そのときに、自分もその本で言われているようなBという状況なのか、またCという対処方法が現実的にとれるのかなどを考えて、合っていれば読むという感じです。
著者を見る
次に著者を見ます。
- その分野に精通してそうか
- 同トピックで複数の本を出版しているか
- 著者のバックグラウンド
1, 2 は本の内容の確からしさ、3は内容に含まれる思惑やバイアスを考慮するために見ます。
ネット上の情報と比較するとイメージが薄いかもしれませんが、本に書いてあることも普通に間違っていたり、偏った思想によって書かれていたりいます。
もちろん同トピックの本を何冊か読めば大枠で何が正しい情報なのか判断可能ですが、なかなかそういった手間もかけられません。

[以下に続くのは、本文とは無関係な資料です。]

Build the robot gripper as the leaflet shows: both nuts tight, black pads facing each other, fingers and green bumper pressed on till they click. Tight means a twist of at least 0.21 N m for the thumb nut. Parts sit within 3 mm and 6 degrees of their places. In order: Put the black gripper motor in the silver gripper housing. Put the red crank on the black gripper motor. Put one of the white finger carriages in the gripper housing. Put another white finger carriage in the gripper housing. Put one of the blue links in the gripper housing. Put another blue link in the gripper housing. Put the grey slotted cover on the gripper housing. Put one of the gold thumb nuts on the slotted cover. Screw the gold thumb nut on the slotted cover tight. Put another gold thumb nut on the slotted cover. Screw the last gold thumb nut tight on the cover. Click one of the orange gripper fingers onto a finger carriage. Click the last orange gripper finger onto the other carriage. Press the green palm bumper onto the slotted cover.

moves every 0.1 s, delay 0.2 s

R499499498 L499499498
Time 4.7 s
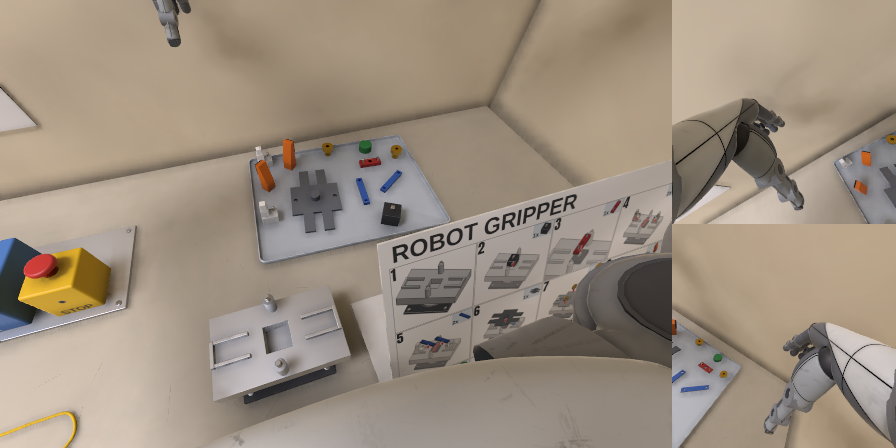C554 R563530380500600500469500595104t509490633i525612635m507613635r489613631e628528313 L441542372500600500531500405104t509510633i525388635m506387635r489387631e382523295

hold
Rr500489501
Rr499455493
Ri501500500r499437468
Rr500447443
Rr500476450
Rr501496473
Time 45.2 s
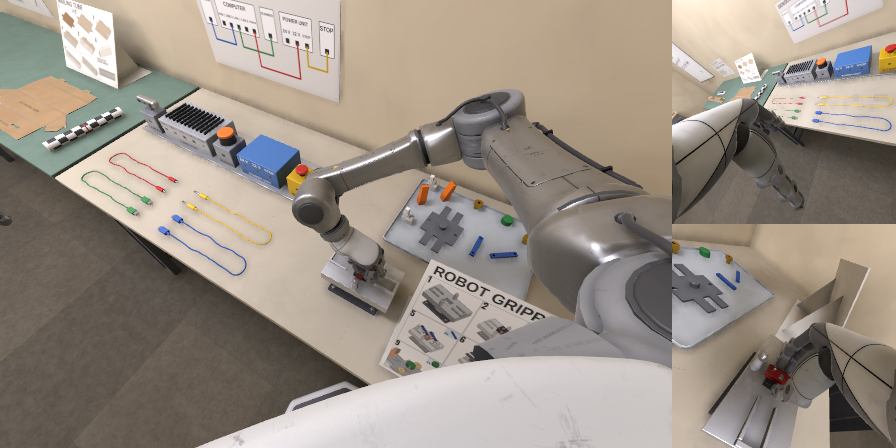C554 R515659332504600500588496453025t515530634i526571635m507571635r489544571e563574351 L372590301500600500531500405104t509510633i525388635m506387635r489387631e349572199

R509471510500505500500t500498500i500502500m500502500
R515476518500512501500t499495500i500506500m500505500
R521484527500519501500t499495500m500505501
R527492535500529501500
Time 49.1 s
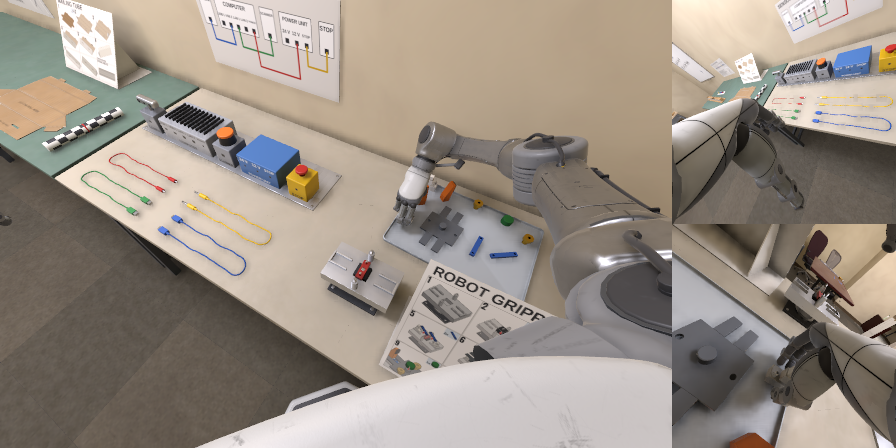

ですので、著者の権威性を私はそこそこ重視しています。
発売年、何版目か、中古での流通
売れている本 = 良い本ではありませんが、長く売れている本 = 良い本というのはけっこう合ってると思います。
テーマに普遍性があり、年十年も前から重版が繰り返され、絶版になっていないにも関わらず中古での流通価格も高い本は、一定の人にとって読む価値のある本だということです。
本の読み方
本が出版された思惑に注意する
だいたいの本には出版された思惑があります。自分の考えを世の中に伝えたい、この人のことをもっと知ってほしい、自分の会社をアピールしたい、選挙前なので目立ちたいなどなど。
別にどんな思惑で出版されていてもいいのですが、その本のバックグラウンドや思惑を考慮する必要があります。
例えば、ちょっと前に感想記事も書いた「リーダーの仮面」。この本の著者は識学という会社の社長です。もちろん内容は参考になる部分も多かったですが、どうしても自分の会社での提供メソッドへの礼賛が入るので、その部分は差し引いて読む必要があります。
容赦なく読むのをやめる
これはよく言われていることかと思いますが、読み始めてイマイチと思ったらもったいないと思わずにすぐに読むのをやめましょう。それこそ時間がもったいないです。
また、自分の興味のある章だけを読むのもいいと思います。
読む時間
私の場合は、仕事、育児、その他やりたいことなどがあり、読書に使える時間は限られています。なので本を読む時間は通勤時間、しかも往路のみと決めています(だいたい20分くらい)。
少ないですが、これ以上無理して増やしてもなかなか続かなかった過去があり、この時間に落ち着きました。
20分でも1項目、1章などは読み進めていけるので毎日だと意外と読み進めることができます。
アウトプットをする
私は上記の時間に読んでるので、会社についたら読んだ内容の要約をメモとしてアウトプットするようにしています。
別に読んだ本のすべてを身に着けたり、覚えたりする必要はないと思いますが、要点がなんだったのかを自分の言葉で吐き出すことは記憶への定着をとても助けになります。せっかく読書をするならアウトプットすることをおすすめします。
どの程度の粒度でメモするかですが、そのメモを見ながら人に話すときに背景を含めてスラスラ話せるくらいというイメージで私は書いています。
本を読む努力
ここまで読んでもらってわかると思いますが、私はそれなりに本を読む努力をしています。正直ここまでマジメにやる必要もないと思います。
ただ、本をたくさん読んでおいて損はないと思うので、YoutubeやSNSをの時間を減らして少しでも読書をすることをおすすめします。